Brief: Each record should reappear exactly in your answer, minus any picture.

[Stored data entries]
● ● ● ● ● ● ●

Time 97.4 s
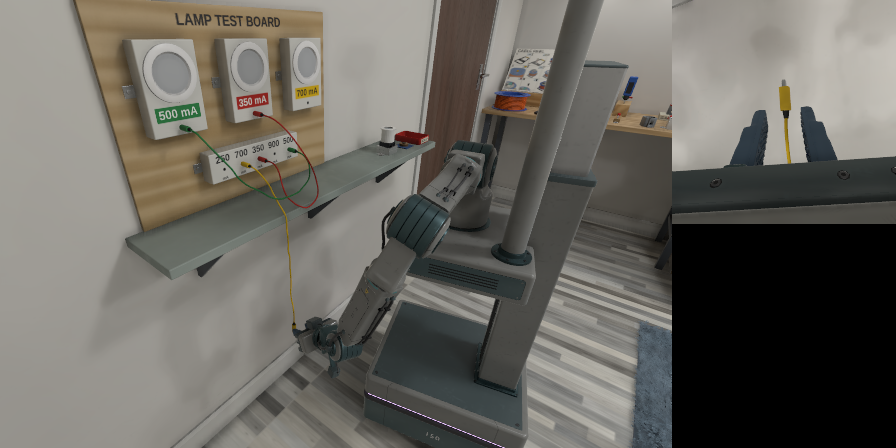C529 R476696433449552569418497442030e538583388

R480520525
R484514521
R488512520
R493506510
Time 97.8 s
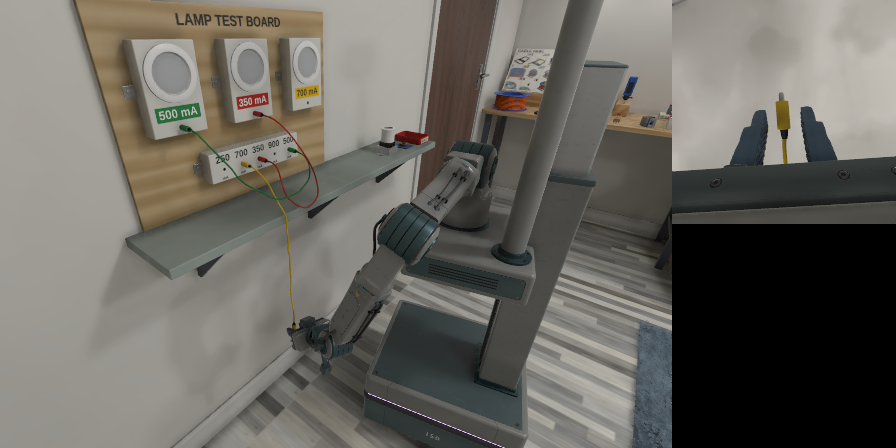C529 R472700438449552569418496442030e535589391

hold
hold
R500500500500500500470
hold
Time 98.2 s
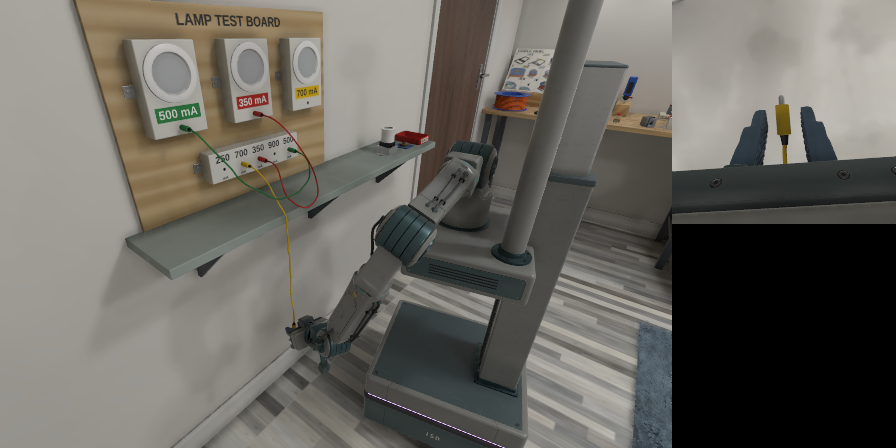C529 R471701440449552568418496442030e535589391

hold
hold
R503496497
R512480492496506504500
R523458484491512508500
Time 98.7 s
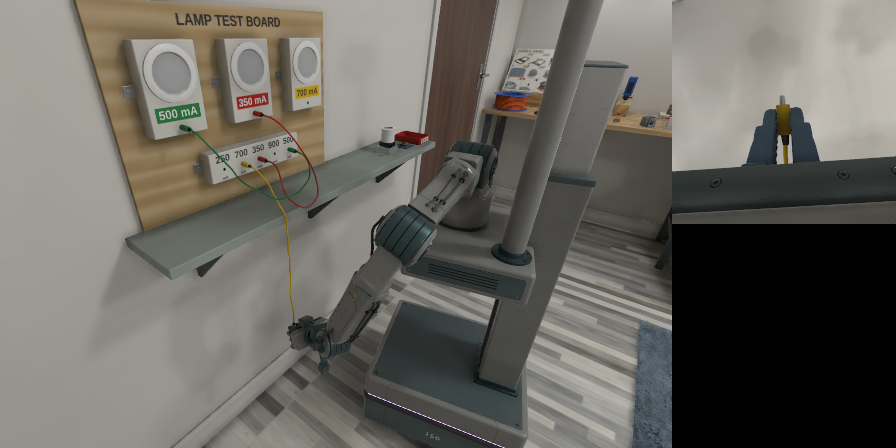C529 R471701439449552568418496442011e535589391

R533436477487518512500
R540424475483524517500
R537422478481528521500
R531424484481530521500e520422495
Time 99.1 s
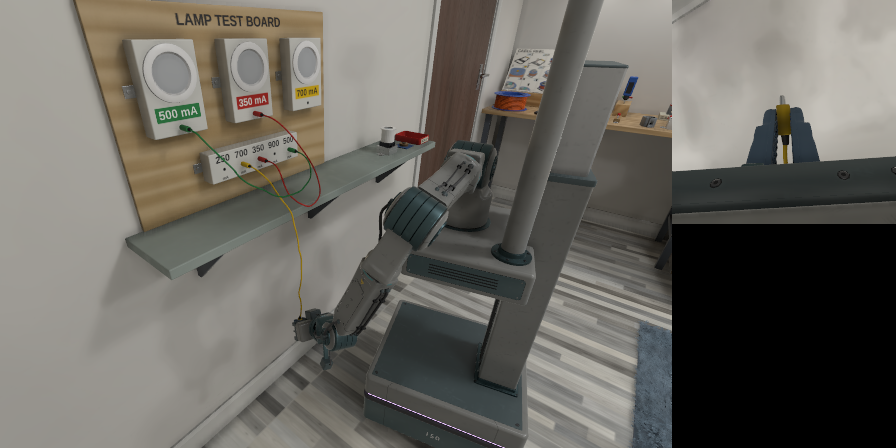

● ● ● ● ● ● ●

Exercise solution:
Time 97.4 s
C529 R476696433449552569418497442030e538583388

R480520525
R484514521
R488512520
R493506510
Time 97.8 s
C529 R472700438449552569418496442030e535589391

hold
hold
R500500500500500500470
hold
Time 98.2 s
C529 R471701440449552568418496442030e535589391

hold
hold
R503496497
R512480492496506504500
R523458484491512508500
Time 98.7 s
C529 R471701439449552568418496442011e535589391

R533436477487518512500
R540424475483524517500
R537422478481528521500
R531424484481530521500e520422495
Time 99.1 s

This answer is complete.